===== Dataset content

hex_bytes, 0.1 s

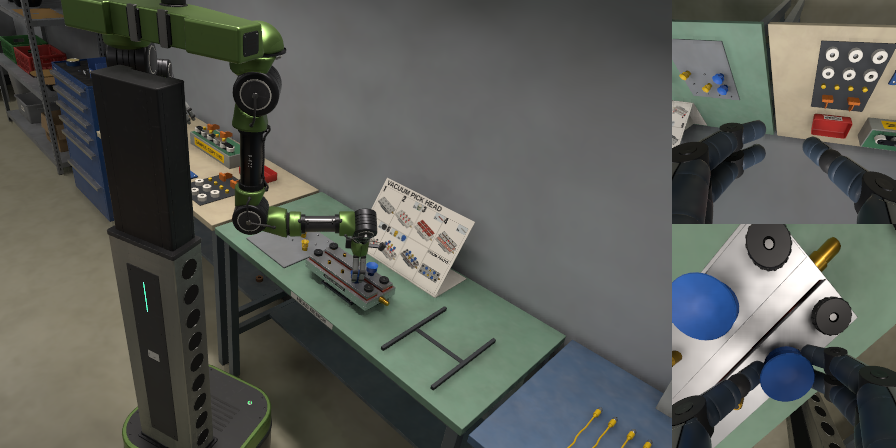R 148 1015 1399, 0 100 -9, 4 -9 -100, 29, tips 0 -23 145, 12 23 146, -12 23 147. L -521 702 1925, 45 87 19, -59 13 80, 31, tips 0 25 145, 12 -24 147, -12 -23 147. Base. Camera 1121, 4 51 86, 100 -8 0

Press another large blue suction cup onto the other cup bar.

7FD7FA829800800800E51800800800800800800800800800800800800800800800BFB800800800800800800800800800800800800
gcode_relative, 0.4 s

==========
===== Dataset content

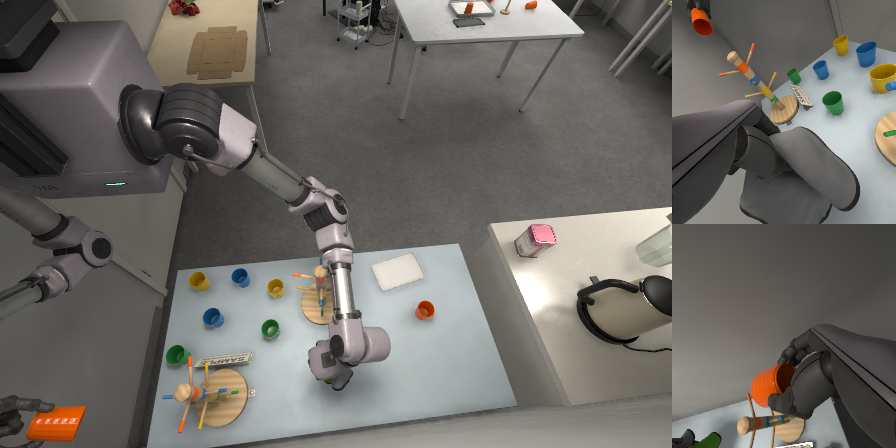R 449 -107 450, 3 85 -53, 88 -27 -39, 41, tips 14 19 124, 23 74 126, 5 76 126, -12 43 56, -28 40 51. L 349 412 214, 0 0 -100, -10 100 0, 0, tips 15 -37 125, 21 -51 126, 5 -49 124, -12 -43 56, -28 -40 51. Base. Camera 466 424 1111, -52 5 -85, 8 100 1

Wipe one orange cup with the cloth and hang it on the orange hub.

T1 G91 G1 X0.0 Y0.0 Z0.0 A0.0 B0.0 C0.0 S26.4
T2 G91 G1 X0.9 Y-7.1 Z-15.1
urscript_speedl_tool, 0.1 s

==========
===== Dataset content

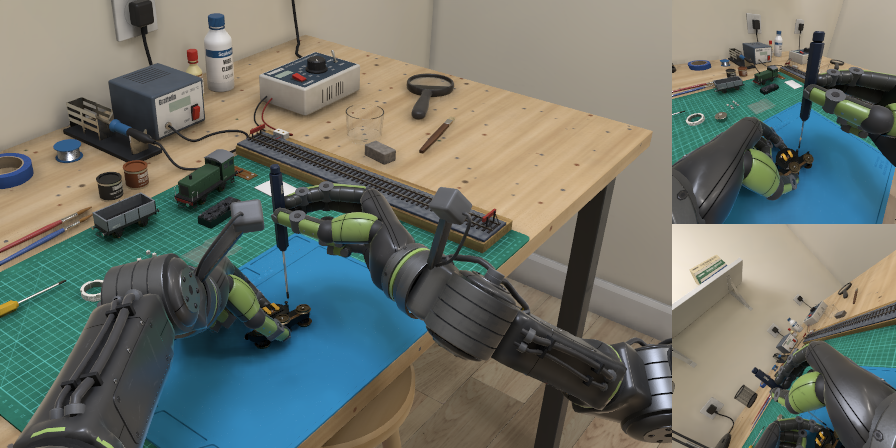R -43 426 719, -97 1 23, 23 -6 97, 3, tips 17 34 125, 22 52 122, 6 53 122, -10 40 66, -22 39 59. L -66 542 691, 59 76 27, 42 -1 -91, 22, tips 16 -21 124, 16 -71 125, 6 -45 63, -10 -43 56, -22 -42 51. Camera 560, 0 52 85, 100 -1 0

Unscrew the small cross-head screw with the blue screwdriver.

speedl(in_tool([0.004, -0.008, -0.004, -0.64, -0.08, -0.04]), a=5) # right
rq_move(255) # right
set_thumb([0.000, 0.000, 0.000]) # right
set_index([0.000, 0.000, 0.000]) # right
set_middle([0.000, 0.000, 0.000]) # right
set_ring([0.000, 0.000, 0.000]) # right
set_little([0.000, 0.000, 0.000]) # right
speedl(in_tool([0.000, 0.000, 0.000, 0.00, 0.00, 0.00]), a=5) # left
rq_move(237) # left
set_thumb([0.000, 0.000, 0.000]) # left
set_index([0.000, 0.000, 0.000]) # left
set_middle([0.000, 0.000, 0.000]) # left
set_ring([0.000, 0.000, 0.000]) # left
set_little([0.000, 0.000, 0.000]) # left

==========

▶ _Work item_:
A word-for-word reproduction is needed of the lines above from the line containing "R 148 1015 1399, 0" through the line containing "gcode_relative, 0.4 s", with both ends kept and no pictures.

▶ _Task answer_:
R 148 1015 1399, 0 100 -9, 4 -9 -100, 29, tips 0 -23 145, 12 23 146, -12 23 147. L -521 702 1925, 45 87 19, -59 13 80, 31, tips 0 25 145, 12 -24 147, -12 -23 147. Base. Camera 1121, 4 51 86, 100 -8 0

Press another large blue suction cup onto the other cup bar.

7FD7FA829800800800E51800800800800800800800800800800800800800800800BFB800800800800800800800800800800800800
gcode_relative, 0.4 s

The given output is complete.